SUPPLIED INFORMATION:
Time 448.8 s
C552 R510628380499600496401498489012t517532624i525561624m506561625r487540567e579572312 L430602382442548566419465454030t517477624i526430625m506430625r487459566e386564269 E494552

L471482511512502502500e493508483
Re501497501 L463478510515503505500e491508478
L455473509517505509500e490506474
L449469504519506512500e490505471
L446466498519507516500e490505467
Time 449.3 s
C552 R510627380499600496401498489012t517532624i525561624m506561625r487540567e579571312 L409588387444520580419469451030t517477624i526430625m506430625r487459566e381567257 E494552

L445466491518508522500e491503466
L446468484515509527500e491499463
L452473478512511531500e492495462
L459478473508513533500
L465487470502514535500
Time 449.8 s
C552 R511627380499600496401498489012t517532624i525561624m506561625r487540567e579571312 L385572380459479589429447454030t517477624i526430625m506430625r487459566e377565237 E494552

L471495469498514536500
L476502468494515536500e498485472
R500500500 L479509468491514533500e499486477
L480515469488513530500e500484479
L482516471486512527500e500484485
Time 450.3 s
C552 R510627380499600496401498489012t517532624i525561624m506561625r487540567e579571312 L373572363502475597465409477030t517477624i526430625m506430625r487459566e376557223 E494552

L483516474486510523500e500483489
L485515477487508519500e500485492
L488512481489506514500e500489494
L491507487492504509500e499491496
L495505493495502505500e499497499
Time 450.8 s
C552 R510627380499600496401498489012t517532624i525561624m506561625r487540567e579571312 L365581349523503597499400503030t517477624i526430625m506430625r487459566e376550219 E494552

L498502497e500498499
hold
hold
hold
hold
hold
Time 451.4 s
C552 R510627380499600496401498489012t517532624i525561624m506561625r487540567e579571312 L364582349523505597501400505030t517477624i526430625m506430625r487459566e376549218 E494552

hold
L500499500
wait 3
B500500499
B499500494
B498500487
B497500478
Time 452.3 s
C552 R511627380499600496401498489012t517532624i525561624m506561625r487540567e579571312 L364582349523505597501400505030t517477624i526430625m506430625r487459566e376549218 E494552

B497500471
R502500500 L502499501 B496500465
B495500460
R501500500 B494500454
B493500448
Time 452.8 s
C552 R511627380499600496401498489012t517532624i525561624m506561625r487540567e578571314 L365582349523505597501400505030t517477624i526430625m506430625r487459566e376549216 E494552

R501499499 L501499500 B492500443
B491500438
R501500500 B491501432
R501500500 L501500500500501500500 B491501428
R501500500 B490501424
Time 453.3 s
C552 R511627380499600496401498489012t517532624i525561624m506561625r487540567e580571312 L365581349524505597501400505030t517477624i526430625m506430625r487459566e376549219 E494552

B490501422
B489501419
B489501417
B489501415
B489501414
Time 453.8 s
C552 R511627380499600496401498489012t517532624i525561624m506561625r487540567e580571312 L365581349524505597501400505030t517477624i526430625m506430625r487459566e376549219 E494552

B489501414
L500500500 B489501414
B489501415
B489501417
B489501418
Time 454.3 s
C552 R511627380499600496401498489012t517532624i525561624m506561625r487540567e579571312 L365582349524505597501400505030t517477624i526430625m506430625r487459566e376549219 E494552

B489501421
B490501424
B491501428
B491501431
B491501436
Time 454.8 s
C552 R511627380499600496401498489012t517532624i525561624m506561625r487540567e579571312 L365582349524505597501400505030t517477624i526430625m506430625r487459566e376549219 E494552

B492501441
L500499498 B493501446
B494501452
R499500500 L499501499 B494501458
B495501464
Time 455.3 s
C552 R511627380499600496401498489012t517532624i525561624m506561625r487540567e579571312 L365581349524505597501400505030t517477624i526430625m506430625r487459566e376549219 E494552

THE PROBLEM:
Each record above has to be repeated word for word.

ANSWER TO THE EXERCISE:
Time 448.8 s
C552 R510628380499600496401498489012t517532624i525561624m506561625r487540567e579572312 L430602382442548566419465454030t517477624i526430625m506430625r487459566e386564269 E494552

L471482511512502502500e493508483
Re501497501 L463478510515503505500e491508478
L455473509517505509500e490506474
L449469504519506512500e490505471
L446466498519507516500e490505467
Time 449.3 s
C552 R510627380499600496401498489012t517532624i525561624m506561625r487540567e579571312 L409588387444520580419469451030t517477624i526430625m506430625r487459566e381567257 E494552

L445466491518508522500e491503466
L446468484515509527500e491499463
L452473478512511531500e492495462
L459478473508513533500
L465487470502514535500
Time 449.8 s
C552 R511627380499600496401498489012t517532624i525561624m506561625r487540567e579571312 L385572380459479589429447454030t517477624i526430625m506430625r487459566e377565237 E494552

L471495469498514536500
L476502468494515536500e498485472
R500500500 L479509468491514533500e499486477
L480515469488513530500e500484479
L482516471486512527500e500484485
Time 450.3 s
C552 R510627380499600496401498489012t517532624i525561624m506561625r487540567e579571312 L373572363502475597465409477030t517477624i526430625m506430625r487459566e376557223 E494552

L483516474486510523500e500483489
L485515477487508519500e500485492
L488512481489506514500e500489494
L491507487492504509500e499491496
L495505493495502505500e499497499
Time 450.8 s
C552 R510627380499600496401498489012t517532624i525561624m506561625r487540567e579571312 L365581349523503597499400503030t517477624i526430625m506430625r487459566e376550219 E494552

L498502497e500498499
hold
hold
hold
hold
hold
Time 451.4 s
C552 R510627380499600496401498489012t517532624i525561624m506561625r487540567e579571312 L364582349523505597501400505030t517477624i526430625m506430625r487459566e376549218 E494552

hold
L500499500
wait 3
B500500499
B499500494
B498500487
B497500478
Time 452.3 s
C552 R511627380499600496401498489012t517532624i525561624m506561625r487540567e579571312 L364582349523505597501400505030t517477624i526430625m506430625r487459566e376549218 E494552

B497500471
R502500500 L502499501 B496500465
B495500460
R501500500 B494500454
B493500448
Time 452.8 s
C552 R511627380499600496401498489012t517532624i525561624m506561625r487540567e578571314 L365582349523505597501400505030t517477624i526430625m506430625r487459566e376549216 E494552

R501499499 L501499500 B492500443
B491500438
R501500500 B491501432
R501500500 L501500500500501500500 B491501428
R501500500 B490501424
Time 453.3 s
C552 R511627380499600496401498489012t517532624i525561624m506561625r487540567e580571312 L365581349524505597501400505030t517477624i526430625m506430625r487459566e376549219 E494552

B490501422
B489501419
B489501417
B489501415
B489501414
Time 453.8 s
C552 R511627380499600496401498489012t517532624i525561624m506561625r487540567e580571312 L365581349524505597501400505030t517477624i526430625m506430625r487459566e376549219 E494552

B489501414
L500500500 B489501414
B489501415
B489501417
B489501418
Time 454.3 s
C552 R511627380499600496401498489012t517532624i525561624m506561625r487540567e579571312 L365582349524505597501400505030t517477624i526430625m506430625r487459566e376549219 E494552

B489501421
B490501424
B491501428
B491501431
B491501436
Time 454.8 s
C552 R511627380499600496401498489012t517532624i525561624m506561625r487540567e579571312 L365582349524505597501400505030t517477624i526430625m506430625r487459566e376549219 E494552

B492501441
L500499498 B493501446
B494501452
R499500500 L499501499 B494501458
B495501464
Time 455.3 s
C552 R511627380499600496401498489012t517532624i525561624m506561625r487540567e579571312 L365581349524505597501400505030t517477624i526430625m506430625r487459566e376549219 E494552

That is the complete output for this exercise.